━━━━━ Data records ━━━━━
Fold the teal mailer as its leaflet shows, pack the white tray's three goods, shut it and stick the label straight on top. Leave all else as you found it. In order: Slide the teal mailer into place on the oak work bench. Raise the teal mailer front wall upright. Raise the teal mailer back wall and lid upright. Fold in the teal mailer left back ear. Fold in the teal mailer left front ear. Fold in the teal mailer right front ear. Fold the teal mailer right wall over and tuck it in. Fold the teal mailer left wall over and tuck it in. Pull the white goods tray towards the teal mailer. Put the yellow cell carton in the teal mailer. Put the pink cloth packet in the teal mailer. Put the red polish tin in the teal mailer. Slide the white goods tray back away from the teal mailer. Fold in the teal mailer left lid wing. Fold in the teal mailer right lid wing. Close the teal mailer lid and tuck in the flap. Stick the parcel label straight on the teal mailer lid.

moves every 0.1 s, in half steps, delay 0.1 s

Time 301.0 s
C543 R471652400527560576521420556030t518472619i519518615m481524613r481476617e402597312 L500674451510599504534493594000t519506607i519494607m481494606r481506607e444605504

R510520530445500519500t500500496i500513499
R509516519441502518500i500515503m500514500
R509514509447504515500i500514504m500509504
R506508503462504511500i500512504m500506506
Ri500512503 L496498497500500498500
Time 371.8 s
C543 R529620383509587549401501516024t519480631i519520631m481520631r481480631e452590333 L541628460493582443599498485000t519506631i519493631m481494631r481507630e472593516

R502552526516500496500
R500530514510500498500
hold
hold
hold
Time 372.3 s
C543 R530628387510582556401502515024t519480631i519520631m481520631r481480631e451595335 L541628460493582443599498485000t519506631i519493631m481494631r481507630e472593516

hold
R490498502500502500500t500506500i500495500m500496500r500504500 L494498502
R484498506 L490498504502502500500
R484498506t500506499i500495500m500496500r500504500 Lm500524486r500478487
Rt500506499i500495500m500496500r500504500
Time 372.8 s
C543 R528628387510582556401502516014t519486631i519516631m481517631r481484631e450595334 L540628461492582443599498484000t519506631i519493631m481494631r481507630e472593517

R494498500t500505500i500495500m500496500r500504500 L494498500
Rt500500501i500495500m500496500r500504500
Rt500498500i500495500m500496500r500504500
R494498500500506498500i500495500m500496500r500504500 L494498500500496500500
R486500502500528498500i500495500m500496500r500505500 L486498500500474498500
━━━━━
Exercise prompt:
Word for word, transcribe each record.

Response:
Fold the teal mailer as its leaflet shows, pack the white tray's three goods, shut it and stick the label straight on top. Leave all else as you found it. In order: Slide the teal mailer into place on the oak work bench. Raise the teal mailer front wall upright. Raise the teal mailer back wall and lid upright. Fold in the teal mailer left back ear. Fold in the teal mailer left front ear. Fold in the teal mailer right front ear. Fold the teal mailer right wall over and tuck it in. Fold the teal mailer left wall over and tuck it in. Pull the white goods tray towards the teal mailer. Put the yellow cell carton in the teal mailer. Put the pink cloth packet in the teal mailer. Put the red polish tin in the teal mailer. Slide the white goods tray back away from the teal mailer. Fold in the teal mailer left lid wing. Fold in the teal mailer right lid wing. Close the teal mailer lid and tuck in the flap. Stick the parcel label straight on the teal mailer lid.

moves every 0.1 s, in half steps, delay 0.1 s

Time 301.0 s
C543 R471652400527560576521420556030t518472619i519518615m481524613r481476617e402597312 L500674451510599504534493594000t519506607i519494607m481494606r481506607e444605504

R510520530445500519500t500500496i500513499
R509516519441502518500i500515503m500514500
R509514509447504515500i500514504m500509504
R506508503462504511500i500512504m500506506
Ri500512503 L496498497500500498500
Time 371.8 s
C543 R529620383509587549401501516024t519480631i519520631m481520631r481480631e452590333 L541628460493582443599498485000t519506631i519493631m481494631r481507630e472593516

R502552526516500496500
R500530514510500498500
hold
hold
hold
Time 372.3 s
C543 R530628387510582556401502515024t519480631i519520631m481520631r481480631e451595335 L541628460493582443599498485000t519506631i519493631m481494631r481507630e472593516

hold
R490498502500502500500t500506500i500495500m500496500r500504500 L494498502
R484498506 L490498504502502500500
R484498506t500506499i500495500m500496500r500504500 Lm500524486r500478487
Rt500506499i500495500m500496500r500504500
Time 372.8 s
C543 R528628387510582556401502516014t519486631i519516631m481517631r481484631e450595334 L540628461492582443599498484000t519506631i519493631m481494631r481507630e472593517

R494498500t500505500i500495500m500496500r500504500 L494498500
Rt500500501i500495500m500496500r500504500
Rt500498500i500495500m500496500r500504500
R494498500500506498500i500495500m500496500r500504500 L494498500500496500500
R486500502500528498500i500495500m500496500r500505500 L486498500500474498500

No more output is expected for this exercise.